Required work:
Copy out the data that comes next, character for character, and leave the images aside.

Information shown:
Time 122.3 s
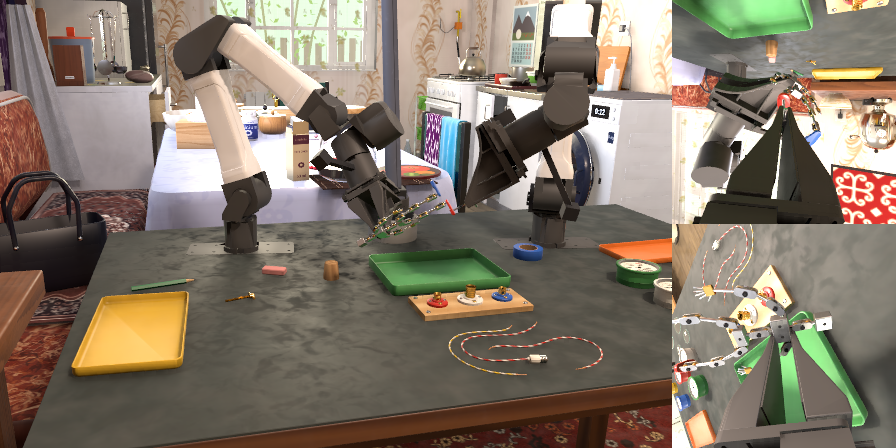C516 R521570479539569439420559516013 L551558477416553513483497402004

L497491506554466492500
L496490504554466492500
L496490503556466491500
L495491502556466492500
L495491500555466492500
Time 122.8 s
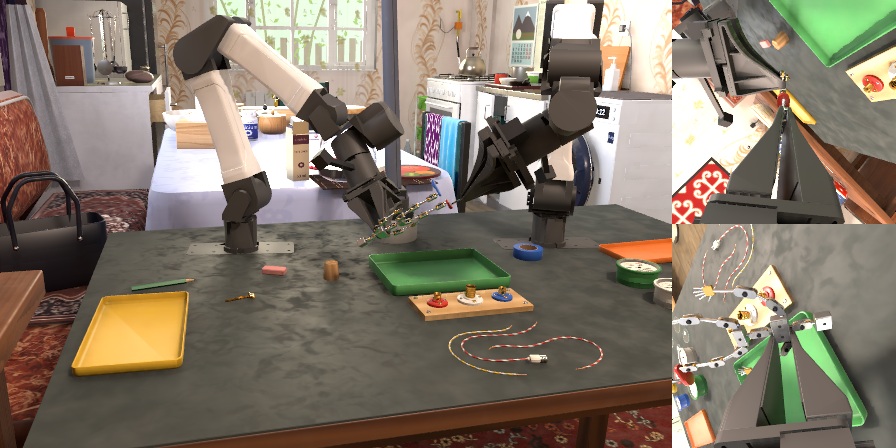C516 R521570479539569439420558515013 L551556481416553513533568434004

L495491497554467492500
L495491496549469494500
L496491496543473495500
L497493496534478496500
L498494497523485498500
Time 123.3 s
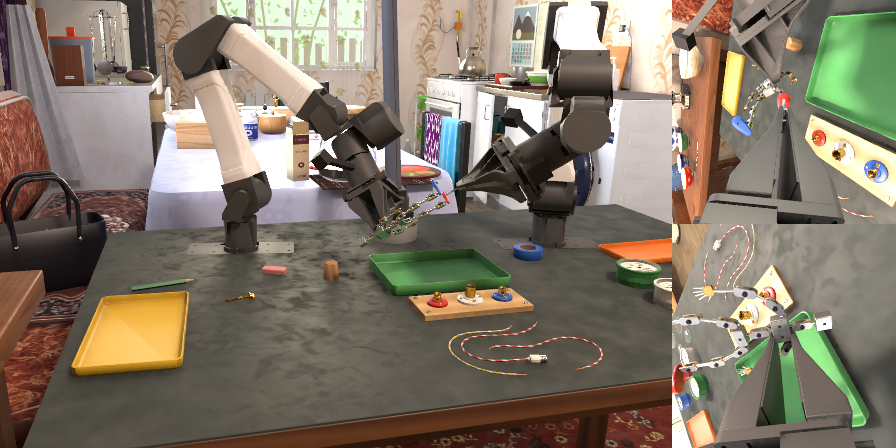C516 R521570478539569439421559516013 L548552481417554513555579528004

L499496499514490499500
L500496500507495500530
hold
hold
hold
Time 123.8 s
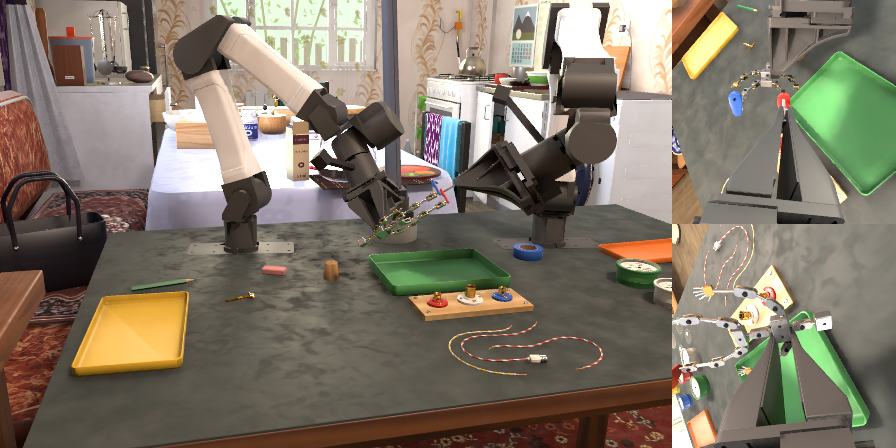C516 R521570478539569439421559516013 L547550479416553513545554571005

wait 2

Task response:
Time 122.3 s
C516 R521570479539569439420559516013 L551558477416553513483497402004

L497491506554466492500
L496490504554466492500
L496490503556466491500
L495491502556466492500
L495491500555466492500
Time 122.8 s
C516 R521570479539569439420558515013 L551556481416553513533568434004

L495491497554467492500
L495491496549469494500
L496491496543473495500
L497493496534478496500
L498494497523485498500
Time 123.3 s
C516 R521570478539569439421559516013 L548552481417554513555579528004

L499496499514490499500
L500496500507495500530
hold
hold
hold
Time 123.8 s
C516 R521570478539569439421559516013 L547550479416553513545554571005

wait 2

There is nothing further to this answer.